吃得不合适会让你感觉精疲力尽。纽约大学(New York University)的运动生理学家、高级临床营养学家萨曼莎・赫勒(Samantha Heller)表示:“早餐吃糕点或者午餐吃快餐会消耗你的精力。”
And remember to sip water during workouts and throughout the day, says Ms. Heller. 'When you're not hydrated, you will feel fatigued,' she says. 'You may not know why, but you will feel it.'
赫勒说,还要记得在健身间隙喝点水,一天之中也要不断喝水。她说:“当你缺水时会感到疲乏。你可能不知道原因,但你确实会有疲乏的感觉。”
So why do so many people suffer from the midday blahs?
那么,为什么有这么多人中午感到疲乏呢?
According to Charles Czeisler, director of Harvard Medical School's Division of Sleep Medicine, the internal biological clock in the brain's hypothalamus guides daily rhythms of your body temperature, melatonin, blood pressure, sleep and wakefulness.
哈佛医学院(Harvard Medical School)睡眠医学部(Division of Sleep Medicine)的负责人查尔斯・蔡斯勒(Charles Czeisler)表示,位于丘脑下部的体内生物钟调控着你每天的体温、褪黑素分泌、血压、睡眠和清醒节律。
As the drive for sleep builds up during the day, it produces midday sleepiness for many people, Dr. Czeisler says. It also causes a surge in alertness that peaks in the late evening, he says. Exposure to artificial light in the evening can extend that second wind into the night, making it difficult to fall asleep and deepening the midday trough in alertness, he says.
蔡斯勒称,白天睡眠动力不断增强,导致许多人中午犯困,还会导致警觉清醒程度在傍晚时分急剧上升,达到高峰。
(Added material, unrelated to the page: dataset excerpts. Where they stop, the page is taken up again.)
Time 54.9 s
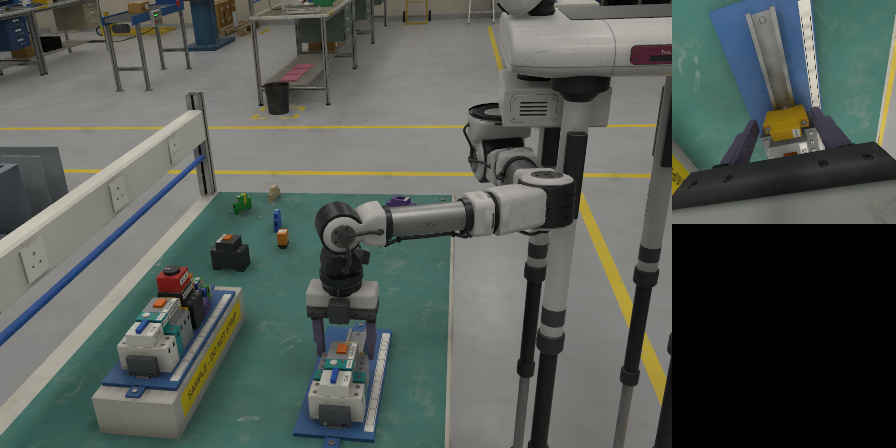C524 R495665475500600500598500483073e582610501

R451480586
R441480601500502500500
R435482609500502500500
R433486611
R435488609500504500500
他还称,晚间接触人工照明会将这种精力恢复的状态延长到夜晚,让人难以入睡,并加剧中午的觉醒低谷。
Sitting for a long stretch of time can make people feel more tired, says Natalie Muth, a San Diego primary-care pediatrician and health-care solutions director at the American Council on Exercise, a nonprofit that provides fitness certification and training. Moving your body, even for just a few minutes, can get the blood pumping in your body. 'The heart begins to beat faster, delivering more blood and oxygen to working cells,' says Dr. Muth. This increases the release of hormones like endorphins, which not only help people feel good, but also reverses fatigue.
迭戈的家庭儿科医生、美国运动协会(American Council on Exercise)(这是一家提供健身认证和训练的非盈利机构)医疗保健解决方案负责人纳塔莉・穆特(Natalie Muth)称,久坐会让人感觉更加疲惫。活动一下身体,哪怕只有几分钟,也能够让血液注入你的身体。穆特称:“心脏开始加速跳动,向工作细胞输送更多血液和氧气。”这会促进内啡?等荷尔蒙的释放,不仅能让人感觉更舒服,还能消除疲劳。
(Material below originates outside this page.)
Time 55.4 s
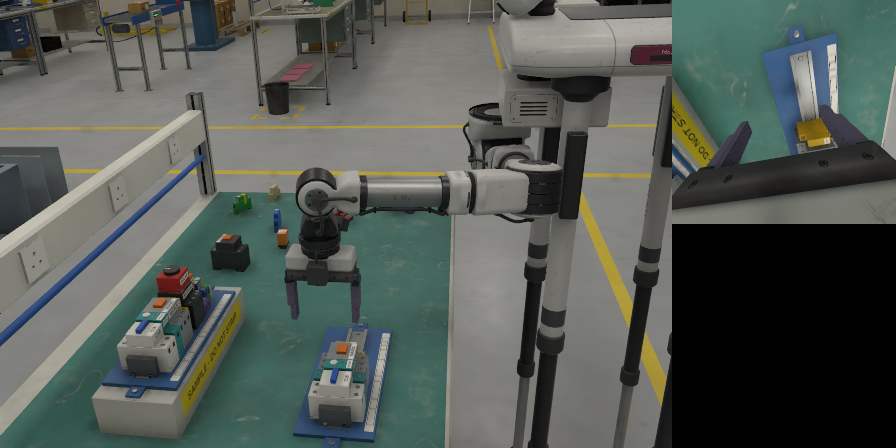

Ms. Malaythong says staying energized involves trial and error, perhaps tweaking the intensity of a weekly workout routine, trying to eat more nutritiously, staying hydrated and getting enough sleep. And she emphasizes the importance of moving throughout the day. She tells clients to climb stairs, do upper-body stretches, go for brisk 10-minute walks, or write the ABC's with their big toe at their desks. 'I encourage as much activity as they can handle,' she says.
马莱通表示,要想保持充沛的精力,需要不断试错,也许要调整每周例行锻炼方案的强度,设法吃得更营养,保持充足水分,获得充足的睡眠。她还强调了在一天中多活动的重要性。她让客户爬楼梯,做上身伸展运动,用10分钟做短时散步,或者用拇趾在办公桌上写字母。她说:“我鼓励人们尽可能地多活动。”